Institute of Fundamental Technological Research
Polish Academy of Sciences

News

According to the resolution of the Scientific Council of IPPT PAN, Damian Cacko was awarded the degree of Doctor of Science in the field of Engineering and Technical Sciences in the discipline of Information Technology and Telecommunications.

Damian Cacko's PhD was an implementation-oriented doctorate. He conducted his doctoral studies at IPPT PAN, and the industrial partner for his PhD was the company us4us. The main supervisor was Professor Zbigniew Ranachowski, and the auxiliary supervisor was Dr. Marcin Lewandowski.
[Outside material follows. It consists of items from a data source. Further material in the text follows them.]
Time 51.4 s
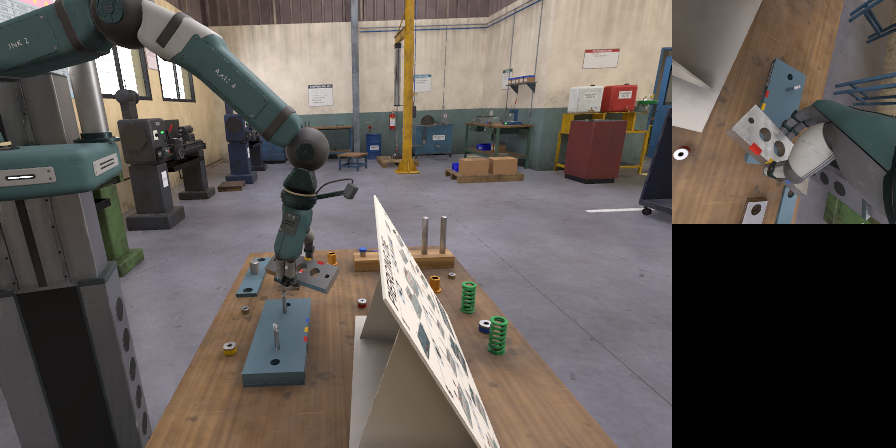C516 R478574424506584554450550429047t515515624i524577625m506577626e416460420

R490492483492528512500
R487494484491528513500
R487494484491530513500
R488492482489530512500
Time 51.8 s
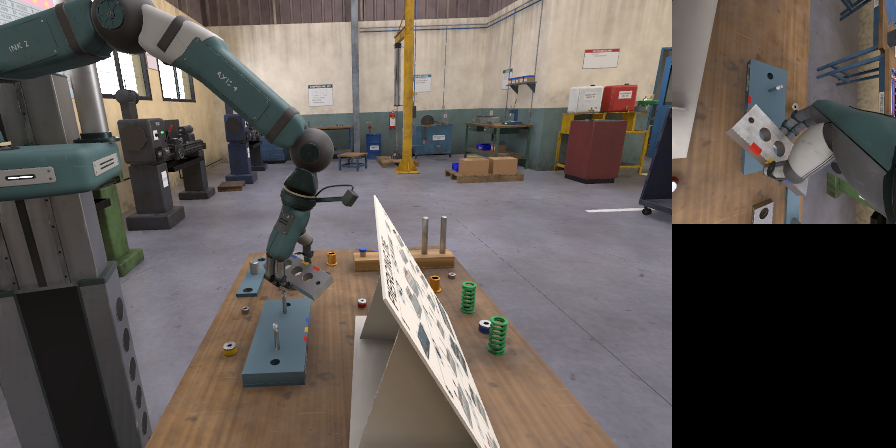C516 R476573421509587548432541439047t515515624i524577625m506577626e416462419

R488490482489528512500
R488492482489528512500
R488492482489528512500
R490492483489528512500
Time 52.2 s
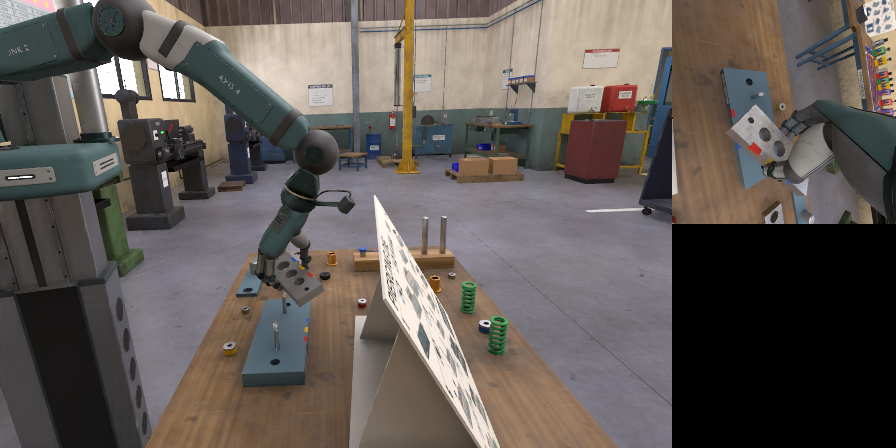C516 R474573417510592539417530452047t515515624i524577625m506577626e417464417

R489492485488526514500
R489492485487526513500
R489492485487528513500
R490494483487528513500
Implementation of Shear Wave Elastography for Point-of-Care Ultrasound Imaging

Assessment of tissue stiffness provides a clinical opportunity for screening, early detection, and diagnosis of diseases such as breast cancer or liver fibrosis. Among all ultrasound-based elasticity imaging methods, Shear Wave Elastography (SWE) has emerged as a promising technique that enables quantitative soft tissue stiffness estimation. Novel concepts and methodological approaches in SWE have been the subject of intense research and new system solutions continue to be proposed. However, its practical implementation is complicated and constitutes several engineering challenges, including generation of high-energy excitation (push pulses) and high frame-rate data acquisition. Another key requirement is to provide a sufficient computational performance of the system to process large datasets in an image reconstruction procedure. In particular, in real-time applications, it requires providing both robust computational resources and a smart algorithm implementation strategy. Due to the aforementioned reasons, to date, the SWE has been available only on high-end commercial systems or bulk and expensive research platforms. In particular, SWE mode in the portable ultrasound devices class is not available at all. As a result, the accessibility of this method is limited.

In this thesis, engineering and research efforts were put to address this issue. Firstly, in the theoretical part, the physical principles of the SWE were discussed, and the known methods for ultrasonic tissue elasticity imaging methods were explored. It was followed by a detailed review of the 2-D SWE technique, including acquisition sequences, data processing methods, and considerations on imaging quality and safety. Then, the 2-D SWE method was implemented using a low-cost, portable, and fully configurable research system which was enhanced by the development of a dedicated 256-channel transmit extension module to support push pulses generation. The multiple-stage image reconstruction algorithm was developed that consisted of: RF data filtering, down-conversion, beamforming, shear wave detection, shear wave motion data filtering, shear wave speed estimation, image compounding, and post-processing. Real-time imaging performance was achieved by exploiting massively parallel processing using GPU for computational-intensive algorithm steps, which involved careful problem decomposition. The system was validated in experiments using both homogeneous and heterogeneous regions of an industry-standard elastography phantom. The developed system performance regarding image reconstruction speed was evaluated, and the impact of the most relevant reconstruction parameters on processing time and imaging quality was explored. Since the image reconstruction process was found to bring the biggest contribution to the whole system's power consumption, the obtained results allowed to evaluate the trade-off between power consumption and imaging quality to find a reasonable balance between those factors in a given application for efficient implementation of the 2-D SWE method using a portable scanner.

The overall achieved results have shown that by careful design it is feasible to introduce the real-time 2-D SWE imaging on a portable, cost-optimized, software-oriented ultrasound system.